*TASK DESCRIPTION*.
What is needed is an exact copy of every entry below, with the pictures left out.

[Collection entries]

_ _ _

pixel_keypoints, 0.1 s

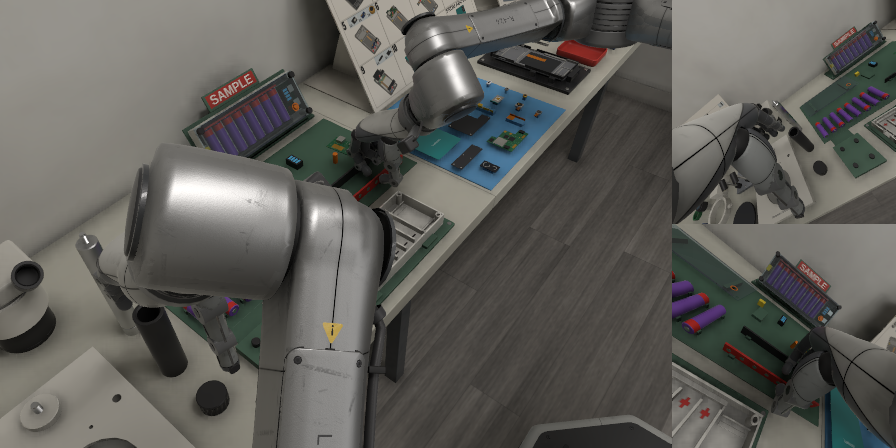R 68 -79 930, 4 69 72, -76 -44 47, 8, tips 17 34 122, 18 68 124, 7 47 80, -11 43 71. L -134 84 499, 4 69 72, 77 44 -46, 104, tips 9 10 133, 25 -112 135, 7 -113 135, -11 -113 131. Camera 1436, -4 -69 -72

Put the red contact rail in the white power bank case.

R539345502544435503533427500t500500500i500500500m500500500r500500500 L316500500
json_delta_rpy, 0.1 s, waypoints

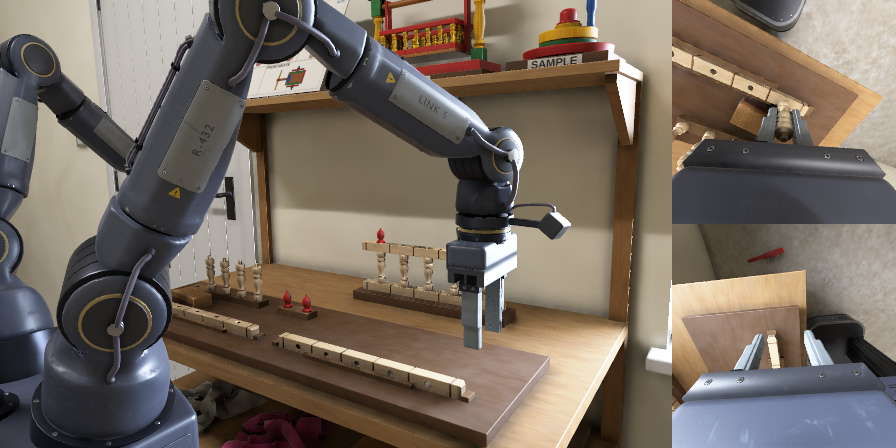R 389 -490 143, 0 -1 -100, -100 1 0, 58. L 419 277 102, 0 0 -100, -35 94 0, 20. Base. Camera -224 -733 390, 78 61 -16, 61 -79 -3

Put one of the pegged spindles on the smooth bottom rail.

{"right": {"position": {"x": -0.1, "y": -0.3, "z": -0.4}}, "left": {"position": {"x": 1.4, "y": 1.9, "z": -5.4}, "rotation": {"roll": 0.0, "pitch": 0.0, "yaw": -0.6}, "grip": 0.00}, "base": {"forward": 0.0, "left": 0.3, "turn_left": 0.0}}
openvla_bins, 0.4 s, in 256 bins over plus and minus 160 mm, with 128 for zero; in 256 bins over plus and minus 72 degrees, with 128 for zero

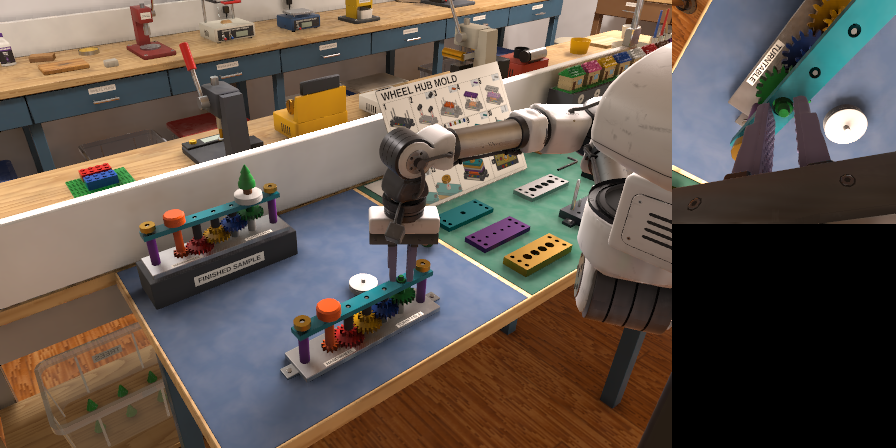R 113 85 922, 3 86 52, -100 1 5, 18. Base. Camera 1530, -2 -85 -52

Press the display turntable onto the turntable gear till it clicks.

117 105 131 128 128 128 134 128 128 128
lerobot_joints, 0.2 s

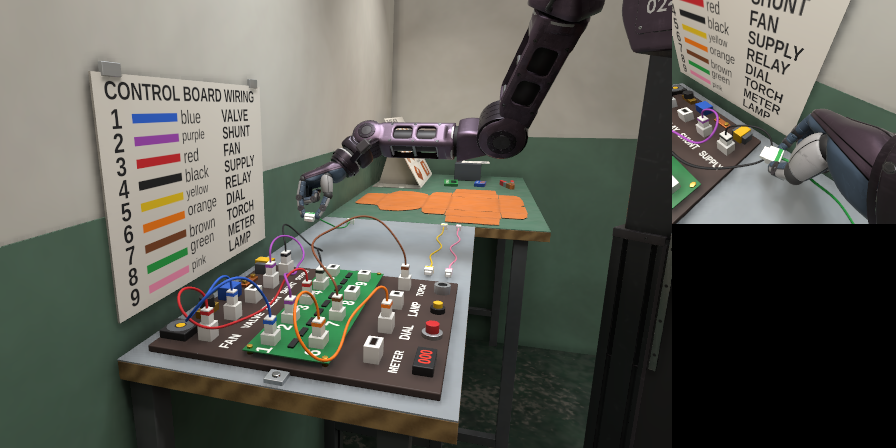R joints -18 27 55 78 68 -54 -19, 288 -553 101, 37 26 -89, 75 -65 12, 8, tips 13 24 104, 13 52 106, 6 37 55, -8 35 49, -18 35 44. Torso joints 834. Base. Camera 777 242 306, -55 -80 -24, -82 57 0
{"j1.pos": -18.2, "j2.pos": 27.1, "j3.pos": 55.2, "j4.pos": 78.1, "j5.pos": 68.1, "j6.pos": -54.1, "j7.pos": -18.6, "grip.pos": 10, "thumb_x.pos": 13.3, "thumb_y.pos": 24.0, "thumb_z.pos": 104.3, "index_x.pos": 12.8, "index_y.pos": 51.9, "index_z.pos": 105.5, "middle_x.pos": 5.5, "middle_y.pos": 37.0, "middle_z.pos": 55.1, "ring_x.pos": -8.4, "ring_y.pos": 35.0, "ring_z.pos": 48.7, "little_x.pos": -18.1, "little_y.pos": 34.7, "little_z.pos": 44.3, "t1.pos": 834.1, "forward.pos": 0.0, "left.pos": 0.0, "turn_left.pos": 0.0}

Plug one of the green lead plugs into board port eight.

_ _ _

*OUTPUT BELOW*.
pixel_keypoints, 0.1 s

R 68 -79 930, 4 69 72, -76 -44 47, 8, tips 17 34 122, 18 68 124, 7 47 80, -11 43 71. L -134 84 499, 4 69 72, 77 44 -46, 104, tips 9 10 133, 25 -112 135, 7 -113 135, -11 -113 131. Camera 1436, -4 -69 -72

Put the red contact rail in the white power bank case.

R539345502544435503533427500t500500500i500500500m500500500r500500500 L316500500
json_delta_rpy, 0.1 s, waypoints

R 389 -490 143, 0 -1 -100, -100 1 0, 58. L 419 277 102, 0 0 -100, -35 94 0, 20. Base. Camera -224 -733 390, 78 61 -16, 61 -79 -3

Put one of the pegged spindles on the smooth bottom rail.

{"right": {"position": {"x": -0.1, "y": -0.3, "z": -0.4}}, "left": {"position": {"x": 1.4, "y": 1.9, "z": -5.4}, "rotation": {"roll": 0.0, "pitch": 0.0, "yaw": -0.6}, "grip": 0.00}, "base": {"forward": 0.0, "left": 0.3, "turn_left": 0.0}}
openvla_bins, 0.4 s, in 256 bins over plus and minus 160 mm, with 128 for zero; in 256 bins over plus and minus 72 degrees, with 128 for zero

R 113 85 922, 3 86 52, -100 1 5, 18. Base. Camera 1530, -2 -85 -52

Press the display turntable onto the turntable gear till it clicks.

117 105 131 128 128 128 134 128 128 128
lerobot_joints, 0.2 s

R joints -18 27 55 78 68 -54 -19, 288 -553 101, 37 26 -89, 75 -65 12, 8, tips 13 24 104, 13 52 106, 6 37 55, -8 35 49, -18 35 44. Torso joints 834. Base. Camera 777 242 306, -55 -80 -24, -82 57 0
{"j1.pos": -18.2, "j2.pos": 27.1, "j3.pos": 55.2, "j4.pos": 78.1, "j5.pos": 68.1, "j6.pos": -54.1, "j7.pos": -18.6, "grip.pos": 10, "thumb_x.pos": 13.3, "thumb_y.pos": 24.0, "thumb_z.pos": 104.3, "index_x.pos": 12.8, "index_y.pos": 51.9, "index_z.pos": 105.5, "middle_x.pos": 5.5, "middle_y.pos": 37.0, "middle_z.pos": 55.1, "ring_x.pos": -8.4, "ring_y.pos": 35.0, "ring_z.pos": 48.7, "little_x.pos": -18.1, "little_y.pos": 34.7, "little_z.pos": 44.3, "t1.pos": 834.1, "forward.pos": 0.0, "left.pos": 0.0, "turn_left.pos": 0.0}

Plug one of the green lead plugs into board port eight.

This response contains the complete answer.